At optical and infrared wavelengths, the disk is significantly polarized up to 6% parallel to the dust band (Elvius & Hall 1964; Hough et al. 1987; Scarrott et al. 1996). The observations by the latter show higher levels of polarization at the dust band extremities, with directions perpendicular to the dust band. Hough et al. (1987) concluded that the dust grains sampled are about 20% smaller than those in the Milky Way, implying an extinction law differing from that in the Solar Neighbourhood, with a total to selective extinction ratio of 2.4. The HST R- and I-band imaging polarimetry presented by Schreier et al. (1996) shows the polarization to reach a peak at a knot close to the nucleus, shining by reflected light. Like Hough et al. (1987), they assumed scattering to be negligible elsewhere, but that is inconsistent with the apparent importance of scattering in the central region and is unlikely in view of the conclusions reached by Packham et al. (1996 - see Section 5.3). The observations by Scarrott et al. (1996) can only be explained by assuming simultaneous operation of both dichroic extinction and scattering, with the latter dominating at the dust band extremities. This suggests that the very blue colours observed by van den Bergh (1976) just at the northern dark band edge are caused by the light of intrinsically blue objects (cf. Alonso & Minniti 1997 and references therein) enhanced by scattered light and suffering relatively little extinction. This is supported by the optical continuum observations of the central region by Storchi-Bergmann et al. (1997) who find that the major contribution comes from a metal-rich old bulge, but that there are also significant contributions from young stars and from scattered light especially at the dark band edges.

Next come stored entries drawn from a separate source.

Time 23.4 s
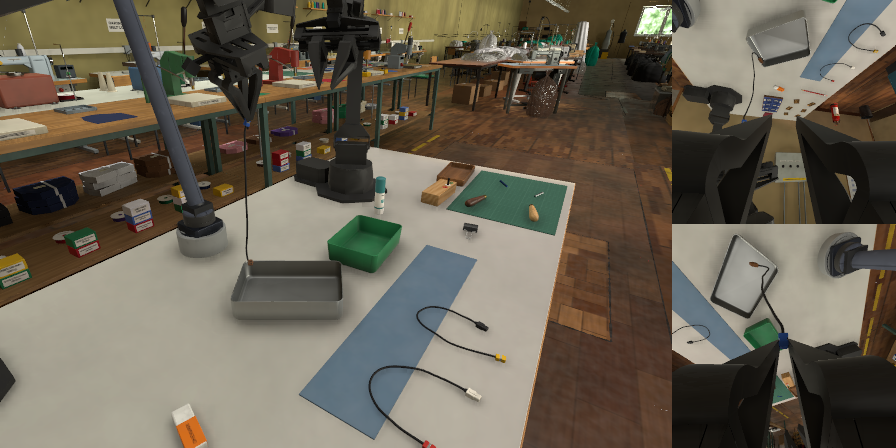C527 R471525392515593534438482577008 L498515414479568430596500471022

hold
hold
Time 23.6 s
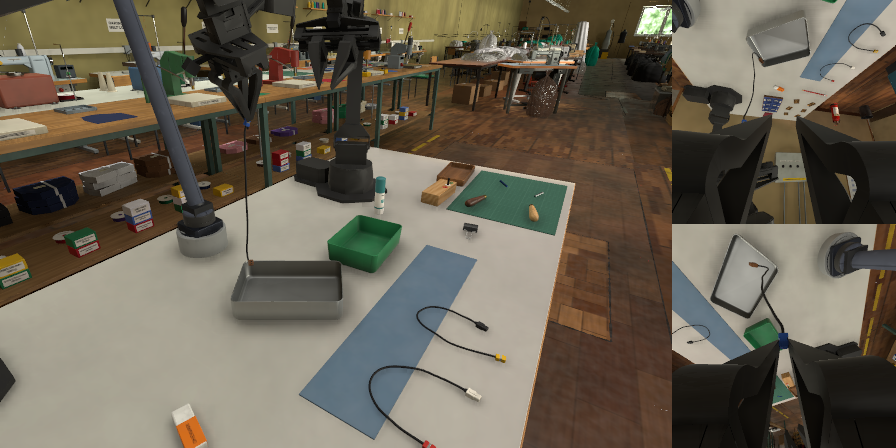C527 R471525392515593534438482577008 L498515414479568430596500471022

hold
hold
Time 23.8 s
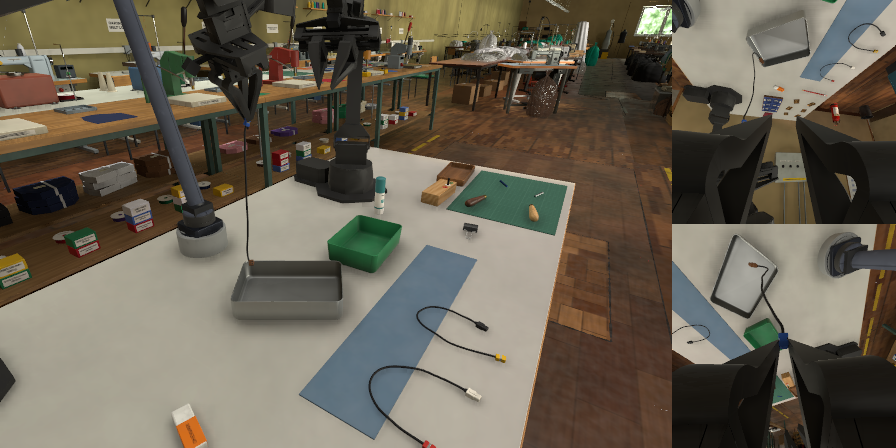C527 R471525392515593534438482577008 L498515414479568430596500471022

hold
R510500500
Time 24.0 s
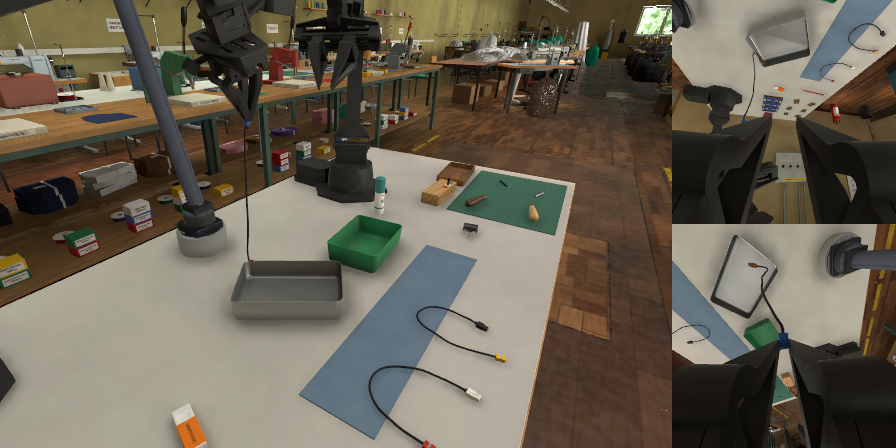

The optical colours suggests significant extinction in the dust band itself (E(B - V) geq 0.5 mag - van den Bergh 1976; Dufour et al. 1979). Indeed, the near-infrared estimates by Harding et al. (1981) yield AV = 3-6 mag, while HST observations indicate V-band extinctions ranging from 0.5 to 7 mag in the dark band (Schreier et al. 1996) and even reaching values in excess of 30 mag (AK geq 3 mag) just south of the optically invisible nucleus (Alonso & Minniti 1997). The R-band and I-band images by Schreier et al. (1996) clearly show how the dust band is seen nearly edge-on, but slightly tilted with the near side south of the centre so that we are looking from above. The glow of the nuclear region (but not the nucleus itself) on the north-side of the dust disk is strikingly apparent even through the high extinction it suffers.